Those Betting Against Silver Prices Now Could Be Kicking Themselves Later
Silver prices have fallen a long way from their 2011 highs, but there are some indicators showing an upswing for the silver price forecast. Silver had previously hit a peak of $50.00 in 2011, but the weight of monetary stimulus finally broke silver prices down by nearly 70% to their current level of $15.89.
There are two factors in the upcoming silver boom: China’s bid for reserve currency status and the silver-to-gold price ratio. The former will propel silver prices over the short term, while the latter helps us set a target for silver prices over the long term.
China’s aggressive bid to elevate the yuan is causing tectonic shifts in precious metals. They just got the China Construction Bank added onto the list of firms that help set the daily price of silver. This is a move that will help bolster the short-term silver price outlook.
In order to pacify investor concerns about the stability of the yuan, they’re continually buying gold and silver bullion. I know we left the gold standard a long time ago, but central banks still use precious metals as a hedge against economic certainty.
For all the complex monetary economics of central banking, it’s ultimately the hard assets like silver that protect a currency’s value. Currency speculators are swayed by the amount of gold and silver held in central bank vaults.
Silver Prices Hinge on China Movements
The China Construction Bank has signed on to CME Group to help set the daily price of silver. It joins the ranks of HSBC Holdings plc, JPMorgan Chase & Co., Mitsui & Co. Ltd., Bank of Nova Scotia, the Toronto-Dominion Bank, and UBS Group AG. (Source: China Construction Bank to join LBMA silver price-setting mechanism, Reuters, October 19, 2015.)
By taking part in the daily auction of silver, China is more deeply entrenched in the precious metals market than ever before. In June, the Bank of China got a seat in the gold price setting process, illustrating its commitment to gaining reserve currency status.
The International Monetary Fund will vote on China’s application in November. Elevating the yuan to reserve currency is something China has wanted for a long time, and hard assets like gold and silver are crucial to the plan’s success.
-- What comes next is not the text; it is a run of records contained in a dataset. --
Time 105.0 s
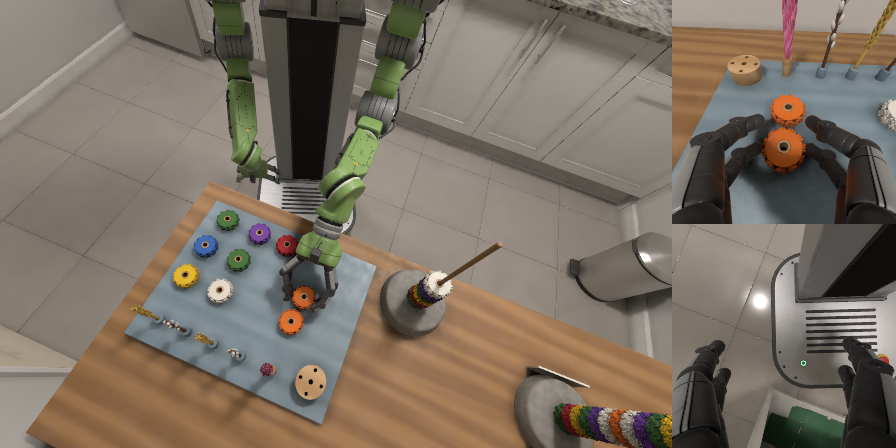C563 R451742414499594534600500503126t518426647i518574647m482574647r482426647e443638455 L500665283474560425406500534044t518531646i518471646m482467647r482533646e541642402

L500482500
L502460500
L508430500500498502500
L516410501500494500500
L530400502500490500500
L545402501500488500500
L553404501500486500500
As a safe haven asset, silver acts as a de facto insurance policy against economic headwinds, thus securing the currency’s value. When the Chinese economy began to slow in the first quarter of 2015, China nearly tripled its silver stock from 122.8 tons to 341.5 tons of silver bullion. (Source: China Silver Stockpiles Surge as Demand Wanes on Slowing Economy, Bloomberg, April 16, 2015.)
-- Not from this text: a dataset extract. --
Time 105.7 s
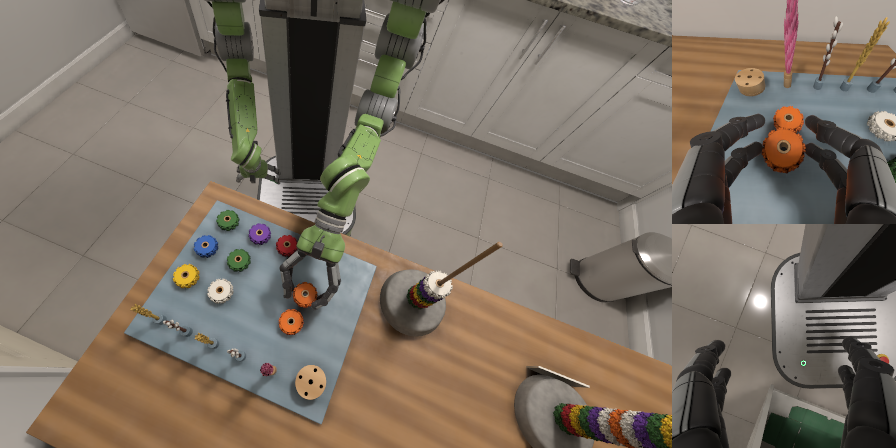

And that was before the stock market crash. The continuing slowdown of economic growth in China will ensure high levels of buying in the silver market. China has everything to gain from buying silver at its current lows.
What other silver investors should bear in mind is this: as China continues to buy, the price will inevitably edge higher. We can ride the wave of soaring silver prices on the back of China’s coattails.
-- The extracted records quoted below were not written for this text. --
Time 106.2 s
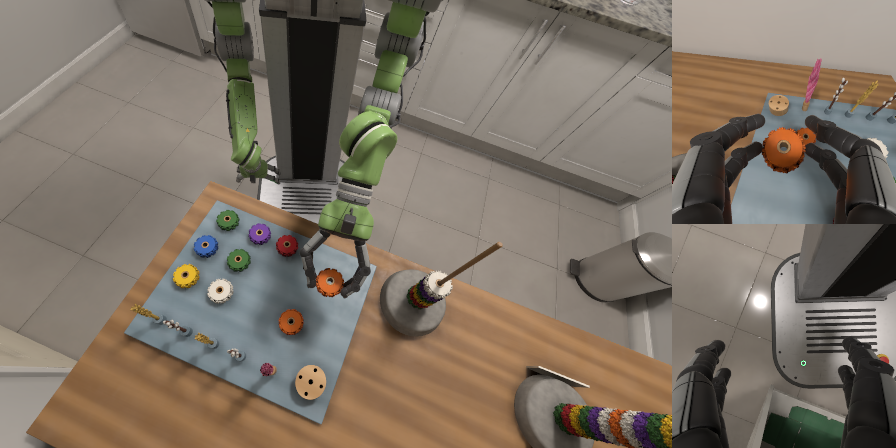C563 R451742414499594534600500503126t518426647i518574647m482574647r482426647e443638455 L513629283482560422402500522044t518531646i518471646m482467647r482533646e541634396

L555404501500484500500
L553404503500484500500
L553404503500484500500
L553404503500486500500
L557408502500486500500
Silver-to-Gold Price Ratio Shows 420% Gain
The best thing about silver prices is that we can game out what the medium-term price target looks like. You may be skeptical. After all, when it comes to stocks and bonds, figuring out the greatest possible return is a fool’s errand. But silver is different.
Let me explain.
Silver prices tend to move in tandem with gold prices, both on the up and down swings. But there can come a time when gold and silver fall out of sync, and one becomes undervalued. Right now that is true of silver.
Calculating the silver-to-gold price ratio is fairly simple. How many ounces of silver can you buy with one ounce of gold? The historical average over the last 40 years is 42.8, meaning an ounce of gold costs as much as almost 43 ounces of silver.
Chart courtesy of StockCharts.com
In the past 25 years, silver has become severely undervalued three times: in 1997, 2003, and 2009. Every time the silver-to-gold price ratio crosses a threshold of 70, we see a sudden crash. The ratio rebalances and silver prices skyrocket.
The returns on silver for 1997, 2003, and 2009 were 70%, 200%, and 420% respectively. Right now the silver-to-gold price ratio is back above 70, sitting at an astonishing 74. What happens next shouldn’t be a surprise.
Silver investors who get in at today’s low silver prices could see massive returns. It’s happened before when the silver-to-gold price ratio peaked, so history suggests there’s potential for gains of 420%.